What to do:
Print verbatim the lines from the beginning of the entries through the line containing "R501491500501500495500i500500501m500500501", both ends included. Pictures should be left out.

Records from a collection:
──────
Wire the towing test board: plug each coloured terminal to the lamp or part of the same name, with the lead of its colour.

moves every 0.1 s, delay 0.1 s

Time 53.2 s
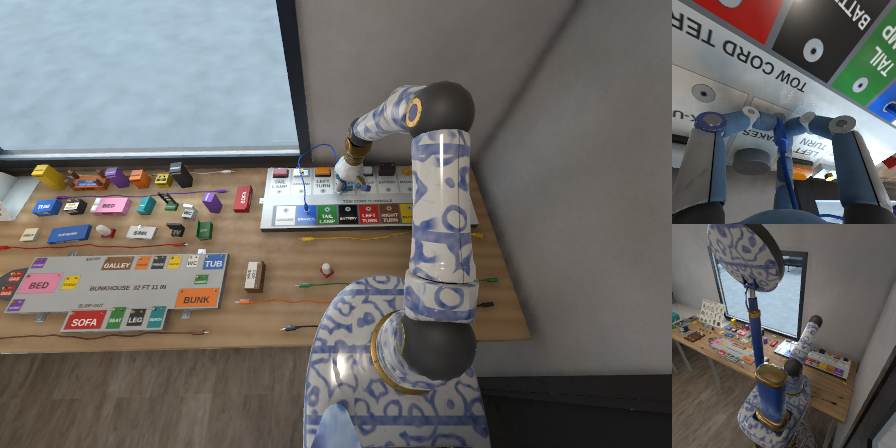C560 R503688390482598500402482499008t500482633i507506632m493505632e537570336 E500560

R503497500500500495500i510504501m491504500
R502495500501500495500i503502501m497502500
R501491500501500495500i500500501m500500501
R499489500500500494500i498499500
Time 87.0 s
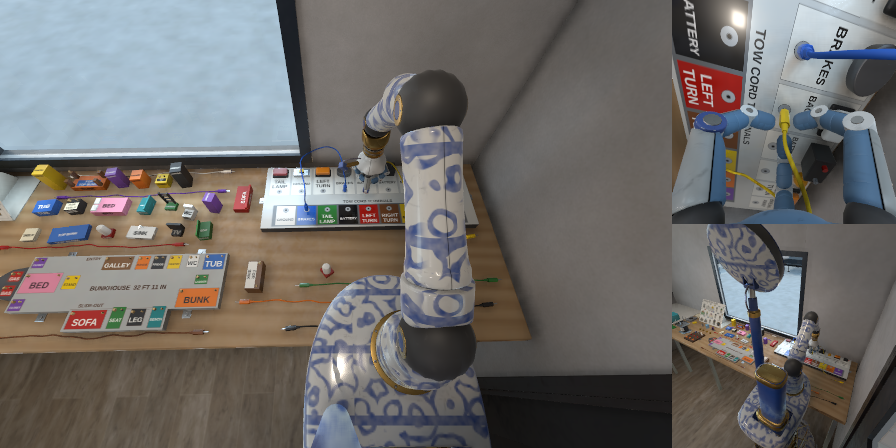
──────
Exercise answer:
Wire the towing test board: plug each coloured terminal to the lamp or part of the same name, with the lead of its colour.

moves every 0.1 s, delay 0.1 s

Time 53.2 s
C560 R503688390482598500402482499008t500482633i507506632m493505632e537570336 E500560

R503497500500500495500i510504501m491504500
R502495500501500495500i503502501m497502500
R501491500501500495500i500500501m500500501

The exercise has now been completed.